Der Kontextspeicher ist für agentenbasierte KI besonders relevant, weil er den Arbeitszusammenhang eines Modells oder Agenten über mehrere Interaktionen hinweg abbilden kann. Enthält dieser Speicher sensible Daten, Berechtigungsinformationen oder geschäftskritische Inhalte, reicht klassischer Objektspeicher-Schutz allein nicht aus. Cloudian stellt deshalb den Zugriff auf Kontextinformationen als eigenen Sicherheitsbereich heraus.
Agenten-Verhalten soll laufend überwacht werden
Die dritte Ebene adressiert KI-Agenten selbst. Dabei sollen Integrität, Datenzugriffsmuster, Netzwerkaktivität und Interaktionen zwischen Agenten kontinuierlich analysiert werden. Erkennt das System Abweichungen, sollen Gegenmaßnahmen ausgelöst werden können, etwa das Blockieren des Netzwerkzugriffs.

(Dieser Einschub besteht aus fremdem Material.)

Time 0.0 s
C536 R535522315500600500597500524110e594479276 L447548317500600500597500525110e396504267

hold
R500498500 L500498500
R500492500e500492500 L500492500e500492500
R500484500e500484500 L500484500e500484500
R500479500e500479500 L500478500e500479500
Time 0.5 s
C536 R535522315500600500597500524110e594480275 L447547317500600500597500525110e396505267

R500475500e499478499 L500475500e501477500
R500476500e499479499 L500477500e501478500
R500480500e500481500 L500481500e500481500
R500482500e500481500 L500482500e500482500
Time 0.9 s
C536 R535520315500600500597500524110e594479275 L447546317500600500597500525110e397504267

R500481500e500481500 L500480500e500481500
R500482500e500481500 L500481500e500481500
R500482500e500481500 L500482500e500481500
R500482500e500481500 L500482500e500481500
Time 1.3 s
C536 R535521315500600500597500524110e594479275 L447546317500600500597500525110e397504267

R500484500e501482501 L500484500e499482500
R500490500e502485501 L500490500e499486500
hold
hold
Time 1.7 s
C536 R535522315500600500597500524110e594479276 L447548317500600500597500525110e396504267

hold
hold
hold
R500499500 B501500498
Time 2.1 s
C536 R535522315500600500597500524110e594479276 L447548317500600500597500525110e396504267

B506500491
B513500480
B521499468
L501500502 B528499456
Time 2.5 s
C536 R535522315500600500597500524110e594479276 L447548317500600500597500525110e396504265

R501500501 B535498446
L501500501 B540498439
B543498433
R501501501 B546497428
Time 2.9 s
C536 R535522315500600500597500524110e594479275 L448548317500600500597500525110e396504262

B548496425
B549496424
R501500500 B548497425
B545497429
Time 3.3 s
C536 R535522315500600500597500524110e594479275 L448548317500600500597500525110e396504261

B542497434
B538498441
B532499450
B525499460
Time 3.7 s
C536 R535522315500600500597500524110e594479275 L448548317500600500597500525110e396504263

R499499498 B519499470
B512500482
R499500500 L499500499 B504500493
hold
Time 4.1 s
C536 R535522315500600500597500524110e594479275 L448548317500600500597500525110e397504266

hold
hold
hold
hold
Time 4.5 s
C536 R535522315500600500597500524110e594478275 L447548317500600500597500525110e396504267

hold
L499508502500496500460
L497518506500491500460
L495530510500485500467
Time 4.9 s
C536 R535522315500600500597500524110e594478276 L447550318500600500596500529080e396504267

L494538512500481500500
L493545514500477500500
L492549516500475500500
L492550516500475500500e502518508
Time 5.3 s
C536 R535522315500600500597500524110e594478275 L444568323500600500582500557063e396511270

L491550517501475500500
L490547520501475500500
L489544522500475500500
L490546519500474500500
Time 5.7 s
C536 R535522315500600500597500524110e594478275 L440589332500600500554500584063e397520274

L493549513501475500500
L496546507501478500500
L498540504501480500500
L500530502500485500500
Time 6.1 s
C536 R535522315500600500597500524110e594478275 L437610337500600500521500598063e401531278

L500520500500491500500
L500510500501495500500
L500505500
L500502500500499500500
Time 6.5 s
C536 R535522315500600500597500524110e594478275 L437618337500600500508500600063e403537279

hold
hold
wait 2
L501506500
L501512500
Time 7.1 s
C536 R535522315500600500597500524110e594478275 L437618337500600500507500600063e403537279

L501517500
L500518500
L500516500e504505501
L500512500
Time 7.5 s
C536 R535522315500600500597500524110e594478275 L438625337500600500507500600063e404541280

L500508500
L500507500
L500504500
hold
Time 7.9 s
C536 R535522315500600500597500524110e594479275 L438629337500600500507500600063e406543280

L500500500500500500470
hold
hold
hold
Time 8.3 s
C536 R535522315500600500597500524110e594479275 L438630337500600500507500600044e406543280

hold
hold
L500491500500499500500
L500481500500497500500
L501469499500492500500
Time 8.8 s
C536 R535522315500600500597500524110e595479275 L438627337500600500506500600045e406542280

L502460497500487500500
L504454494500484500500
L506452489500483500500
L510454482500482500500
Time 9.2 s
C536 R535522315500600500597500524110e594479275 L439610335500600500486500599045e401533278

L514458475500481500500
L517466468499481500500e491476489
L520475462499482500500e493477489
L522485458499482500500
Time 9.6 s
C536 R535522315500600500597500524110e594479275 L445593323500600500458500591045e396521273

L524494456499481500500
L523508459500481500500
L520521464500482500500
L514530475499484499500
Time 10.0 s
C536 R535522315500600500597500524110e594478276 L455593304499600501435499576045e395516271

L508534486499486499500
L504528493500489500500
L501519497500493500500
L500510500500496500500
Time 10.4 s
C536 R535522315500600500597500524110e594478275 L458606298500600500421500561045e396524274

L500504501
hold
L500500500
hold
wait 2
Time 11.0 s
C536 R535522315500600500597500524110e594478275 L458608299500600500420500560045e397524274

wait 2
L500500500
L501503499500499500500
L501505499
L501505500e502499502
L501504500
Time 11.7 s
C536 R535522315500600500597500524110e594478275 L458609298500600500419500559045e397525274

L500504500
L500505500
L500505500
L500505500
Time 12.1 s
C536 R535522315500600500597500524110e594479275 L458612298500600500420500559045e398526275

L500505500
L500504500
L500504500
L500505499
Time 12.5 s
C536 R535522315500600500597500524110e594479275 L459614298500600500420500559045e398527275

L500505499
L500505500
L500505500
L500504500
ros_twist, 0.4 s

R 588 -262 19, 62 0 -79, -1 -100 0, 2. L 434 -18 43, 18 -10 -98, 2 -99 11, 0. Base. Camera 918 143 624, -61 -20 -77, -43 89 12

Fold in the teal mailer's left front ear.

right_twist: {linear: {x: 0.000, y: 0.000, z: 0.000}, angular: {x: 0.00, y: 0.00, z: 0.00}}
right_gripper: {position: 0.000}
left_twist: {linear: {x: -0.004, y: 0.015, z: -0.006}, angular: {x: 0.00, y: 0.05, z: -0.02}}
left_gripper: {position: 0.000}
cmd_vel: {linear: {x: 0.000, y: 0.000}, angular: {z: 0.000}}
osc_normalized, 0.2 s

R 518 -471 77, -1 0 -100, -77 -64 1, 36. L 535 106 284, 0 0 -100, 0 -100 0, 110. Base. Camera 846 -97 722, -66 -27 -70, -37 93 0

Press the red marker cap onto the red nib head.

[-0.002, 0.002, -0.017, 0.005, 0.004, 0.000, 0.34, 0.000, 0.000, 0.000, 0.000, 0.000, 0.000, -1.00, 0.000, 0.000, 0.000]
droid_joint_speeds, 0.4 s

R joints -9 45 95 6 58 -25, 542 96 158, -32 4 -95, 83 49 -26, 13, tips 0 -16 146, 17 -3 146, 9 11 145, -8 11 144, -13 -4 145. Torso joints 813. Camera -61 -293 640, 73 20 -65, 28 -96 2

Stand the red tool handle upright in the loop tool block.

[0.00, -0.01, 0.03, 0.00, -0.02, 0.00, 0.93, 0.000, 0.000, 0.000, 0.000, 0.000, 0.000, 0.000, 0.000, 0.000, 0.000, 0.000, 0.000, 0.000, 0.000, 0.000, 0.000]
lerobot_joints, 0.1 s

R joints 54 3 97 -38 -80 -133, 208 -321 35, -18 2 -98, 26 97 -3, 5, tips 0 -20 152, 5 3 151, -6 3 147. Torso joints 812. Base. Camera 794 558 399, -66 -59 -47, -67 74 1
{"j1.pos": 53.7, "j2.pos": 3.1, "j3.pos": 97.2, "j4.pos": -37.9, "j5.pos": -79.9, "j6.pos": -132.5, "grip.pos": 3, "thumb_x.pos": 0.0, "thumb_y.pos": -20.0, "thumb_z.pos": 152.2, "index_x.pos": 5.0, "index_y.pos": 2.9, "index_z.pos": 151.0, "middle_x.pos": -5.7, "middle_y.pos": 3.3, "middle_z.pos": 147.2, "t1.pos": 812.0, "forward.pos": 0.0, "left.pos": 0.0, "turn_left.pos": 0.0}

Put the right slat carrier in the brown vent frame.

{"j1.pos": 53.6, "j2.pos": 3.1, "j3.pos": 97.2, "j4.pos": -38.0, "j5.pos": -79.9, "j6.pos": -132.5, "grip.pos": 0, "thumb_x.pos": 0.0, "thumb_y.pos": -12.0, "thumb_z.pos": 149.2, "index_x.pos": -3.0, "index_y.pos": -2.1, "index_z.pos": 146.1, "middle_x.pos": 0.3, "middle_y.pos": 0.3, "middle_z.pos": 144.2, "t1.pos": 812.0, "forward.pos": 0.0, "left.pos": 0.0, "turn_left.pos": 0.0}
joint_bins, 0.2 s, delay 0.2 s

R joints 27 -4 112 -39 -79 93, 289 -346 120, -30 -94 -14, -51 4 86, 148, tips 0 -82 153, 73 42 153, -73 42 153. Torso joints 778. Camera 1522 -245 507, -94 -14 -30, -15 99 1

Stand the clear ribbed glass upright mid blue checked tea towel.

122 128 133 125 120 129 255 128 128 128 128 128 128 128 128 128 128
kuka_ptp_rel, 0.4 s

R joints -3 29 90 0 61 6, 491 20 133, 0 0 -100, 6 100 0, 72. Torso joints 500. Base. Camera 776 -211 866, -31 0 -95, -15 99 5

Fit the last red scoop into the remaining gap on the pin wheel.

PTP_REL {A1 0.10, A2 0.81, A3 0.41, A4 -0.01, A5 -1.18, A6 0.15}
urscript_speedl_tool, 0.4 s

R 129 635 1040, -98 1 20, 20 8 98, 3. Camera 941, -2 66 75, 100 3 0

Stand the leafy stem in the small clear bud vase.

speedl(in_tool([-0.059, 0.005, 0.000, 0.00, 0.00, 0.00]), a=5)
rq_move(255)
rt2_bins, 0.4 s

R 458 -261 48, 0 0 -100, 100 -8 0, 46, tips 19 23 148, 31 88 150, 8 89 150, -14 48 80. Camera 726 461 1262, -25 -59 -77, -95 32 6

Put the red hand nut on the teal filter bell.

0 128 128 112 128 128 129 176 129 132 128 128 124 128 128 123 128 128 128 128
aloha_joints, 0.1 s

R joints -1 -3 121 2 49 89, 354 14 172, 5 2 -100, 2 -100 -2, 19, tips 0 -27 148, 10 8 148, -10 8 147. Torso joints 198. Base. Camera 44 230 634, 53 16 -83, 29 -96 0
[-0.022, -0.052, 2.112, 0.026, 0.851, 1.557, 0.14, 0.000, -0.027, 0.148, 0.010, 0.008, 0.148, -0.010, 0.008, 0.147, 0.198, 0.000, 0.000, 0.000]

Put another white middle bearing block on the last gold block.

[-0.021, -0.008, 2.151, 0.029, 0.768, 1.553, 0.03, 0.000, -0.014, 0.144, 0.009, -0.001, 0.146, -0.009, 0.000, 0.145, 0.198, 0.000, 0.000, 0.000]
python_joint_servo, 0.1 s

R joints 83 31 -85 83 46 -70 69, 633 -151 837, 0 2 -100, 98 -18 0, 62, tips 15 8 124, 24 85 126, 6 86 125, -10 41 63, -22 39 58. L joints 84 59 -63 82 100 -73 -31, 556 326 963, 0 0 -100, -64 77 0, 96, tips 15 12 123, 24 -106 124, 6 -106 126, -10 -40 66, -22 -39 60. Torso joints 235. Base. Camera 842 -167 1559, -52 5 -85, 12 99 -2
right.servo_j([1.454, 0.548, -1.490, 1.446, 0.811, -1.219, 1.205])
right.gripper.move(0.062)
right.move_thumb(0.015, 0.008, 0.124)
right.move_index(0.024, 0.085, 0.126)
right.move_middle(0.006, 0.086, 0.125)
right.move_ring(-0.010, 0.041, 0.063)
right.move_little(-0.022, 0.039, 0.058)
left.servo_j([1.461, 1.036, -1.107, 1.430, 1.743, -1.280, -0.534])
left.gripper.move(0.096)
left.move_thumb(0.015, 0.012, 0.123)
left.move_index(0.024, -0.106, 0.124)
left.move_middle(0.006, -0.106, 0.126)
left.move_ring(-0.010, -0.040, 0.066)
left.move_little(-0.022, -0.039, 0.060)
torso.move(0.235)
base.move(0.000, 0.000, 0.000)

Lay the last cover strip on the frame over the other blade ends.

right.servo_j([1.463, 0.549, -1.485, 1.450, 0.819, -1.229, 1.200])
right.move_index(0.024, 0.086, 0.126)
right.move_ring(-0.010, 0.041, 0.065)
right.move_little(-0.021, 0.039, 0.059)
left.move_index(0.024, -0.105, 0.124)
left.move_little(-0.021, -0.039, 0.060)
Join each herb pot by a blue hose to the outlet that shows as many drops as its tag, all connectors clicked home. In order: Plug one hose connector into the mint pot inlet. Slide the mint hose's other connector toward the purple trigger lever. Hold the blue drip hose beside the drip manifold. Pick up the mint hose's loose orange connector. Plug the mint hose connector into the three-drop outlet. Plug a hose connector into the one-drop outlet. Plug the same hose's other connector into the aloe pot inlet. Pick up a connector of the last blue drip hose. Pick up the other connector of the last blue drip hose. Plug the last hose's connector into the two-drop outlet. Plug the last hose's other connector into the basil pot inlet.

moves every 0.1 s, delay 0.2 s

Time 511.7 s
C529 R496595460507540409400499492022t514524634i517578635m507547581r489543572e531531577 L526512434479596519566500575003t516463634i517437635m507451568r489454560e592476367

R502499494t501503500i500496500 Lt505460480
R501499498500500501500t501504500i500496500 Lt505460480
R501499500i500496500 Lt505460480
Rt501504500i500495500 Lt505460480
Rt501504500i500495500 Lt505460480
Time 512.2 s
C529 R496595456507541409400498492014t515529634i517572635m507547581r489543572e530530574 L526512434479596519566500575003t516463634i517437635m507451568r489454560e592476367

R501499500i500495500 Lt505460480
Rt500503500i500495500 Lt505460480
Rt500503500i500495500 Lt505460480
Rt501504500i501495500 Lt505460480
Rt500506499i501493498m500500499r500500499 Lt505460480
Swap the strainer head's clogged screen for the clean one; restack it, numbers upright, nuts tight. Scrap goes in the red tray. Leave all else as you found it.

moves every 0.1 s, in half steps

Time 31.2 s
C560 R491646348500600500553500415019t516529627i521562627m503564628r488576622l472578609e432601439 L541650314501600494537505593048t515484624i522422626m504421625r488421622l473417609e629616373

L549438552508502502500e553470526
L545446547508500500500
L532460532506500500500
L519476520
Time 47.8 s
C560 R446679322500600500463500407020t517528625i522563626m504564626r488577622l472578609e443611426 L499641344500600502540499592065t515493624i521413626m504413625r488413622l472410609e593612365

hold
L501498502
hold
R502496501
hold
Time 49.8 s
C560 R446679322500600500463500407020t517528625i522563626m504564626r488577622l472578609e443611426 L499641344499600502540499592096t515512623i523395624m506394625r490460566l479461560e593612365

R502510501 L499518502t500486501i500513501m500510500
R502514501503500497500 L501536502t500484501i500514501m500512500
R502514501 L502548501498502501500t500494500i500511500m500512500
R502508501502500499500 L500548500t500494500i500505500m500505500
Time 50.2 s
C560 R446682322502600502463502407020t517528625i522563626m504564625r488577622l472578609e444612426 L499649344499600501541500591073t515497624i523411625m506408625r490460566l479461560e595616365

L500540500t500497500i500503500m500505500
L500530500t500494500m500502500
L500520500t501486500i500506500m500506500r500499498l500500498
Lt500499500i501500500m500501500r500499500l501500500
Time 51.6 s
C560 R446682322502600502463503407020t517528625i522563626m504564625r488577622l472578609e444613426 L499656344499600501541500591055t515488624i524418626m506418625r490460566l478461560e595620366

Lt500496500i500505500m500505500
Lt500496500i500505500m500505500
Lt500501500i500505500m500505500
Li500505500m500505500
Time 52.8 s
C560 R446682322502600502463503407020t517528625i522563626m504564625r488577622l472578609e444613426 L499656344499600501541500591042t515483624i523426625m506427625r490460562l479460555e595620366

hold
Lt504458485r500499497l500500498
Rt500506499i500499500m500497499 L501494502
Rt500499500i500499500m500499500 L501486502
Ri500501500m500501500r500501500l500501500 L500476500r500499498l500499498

Laut Anbieter unterstützt Vera Bluefield-4 STX eine Laufzeit-Erkennung von Bedrohungen, die bis zu 1.000-mal schneller arbeiten soll als bestehende agentenlose Lösungen. Zudem sollen Netzwerk- und Dateizugriffsrichtlinien mit bis zu 800 Gbit/s durchgesetzt werden. Diese Angaben stammen aus der Anbieterkommunikation und beziehen sich auf eine isolierte Trust-Domain, die unabhängig von Host-Betriebssystem und Storage-Software arbeitet.
Zero-Trust-Funktionen werden in den Datenpfad verlagert
Cloudian positioniert die Integration als Erweiterung des bestehenden Zero-Trust-Ansatzes von Hyperstore. Die Plattform bietet bereits Mehrmandantenfähigkeit, Object-Lock-Funktionen zum Schutz vor Änderungen und Löschung, AES-256-Verschlüsselung mit KMIP sowie eine mandantenspezifische Isolation von Daten. Mit Vera Bluefield-4 STX sollen diese Funktionen künftig näher an den Datenpfad rücken.
Für Unternehmen mit KI-Workloads kann das vor allem dann relevant werden, wenn mehrere Agenten, Anwendungen oder Mandanten auf gemeinsame Datenplattformen zugreifen. Statt Sicherheitsrichtlinien nur in Applikationen, Betriebssystemen oder Storage-Software abzubilden, soll die Durchsetzung auf Infrastrukturebene erfolgen. Cloudian spricht von einer konsistenten Sicherheitsschicht, die mit Multi-Agenten-Workloads skalieren soll.
Die Initiative knüpft an bisherige Integrationen zwischen Cloudian und Nvidia an. Dazu zählen RDMA-beschleunigte S3-Datenübertragungen, die Einstufung von Hyperstore als Nvidia Certified Storage sowie die HyperScale AI Data Platform für RAG-Anwendungen und Videoanalyse.
»Daten sind der Treibstoff der agentenbasierten KI-Fabrik und ihre Absicherung ist heute untrennbar mit ihrer Bereitstellung verbunden«, erklärt Michael Tso, CEO von Cloudian. »Durch die Integration der Sicherheitsfunktionen von NVIDIA BlueField-4 STX in Cloudian HyperStore erhalten Unternehmen eine einheitliche, S3-kompatible Storage-Plattform, die Exabyte-Skalierung, KI-optimierte Performance und kontinuierlichen, Hardware-basierten Schutz vereint. Damit ermöglicht sie es ihnen, agentenbasierte KI sicher zu skalieren.«
»Da agentenbasierte KI Unternehmen grundlegend verändert, wächst der Bedarf an einer Dateninfrastruktur, die große Kontextmengen sicher verwalten und Vertrauen in Echtzeit gewährleisten kann«, ergänzt Jason Hardy, Vice President Storage Technologies bei Nvidia. »Die Kombination aus Nvidia Vera BlueField-4 STX und Cloudian HyperStore schafft die Grundlage für eine sichere, skalierbare KI.«
Verfügbarkeit hängt an Vera-Rubin-Plattform
Die Cloudian-Lösungen mit Sicherheitsfunktionen von Vera Bluefield-4 STX sollen über Cloudian und autorisierte Channel-Partner erhältlich sein. Die Verfügbarkeit orientiert sich an der allgemeinen Verfügbarkeit von Nvidias Vera Rubin-Plattform.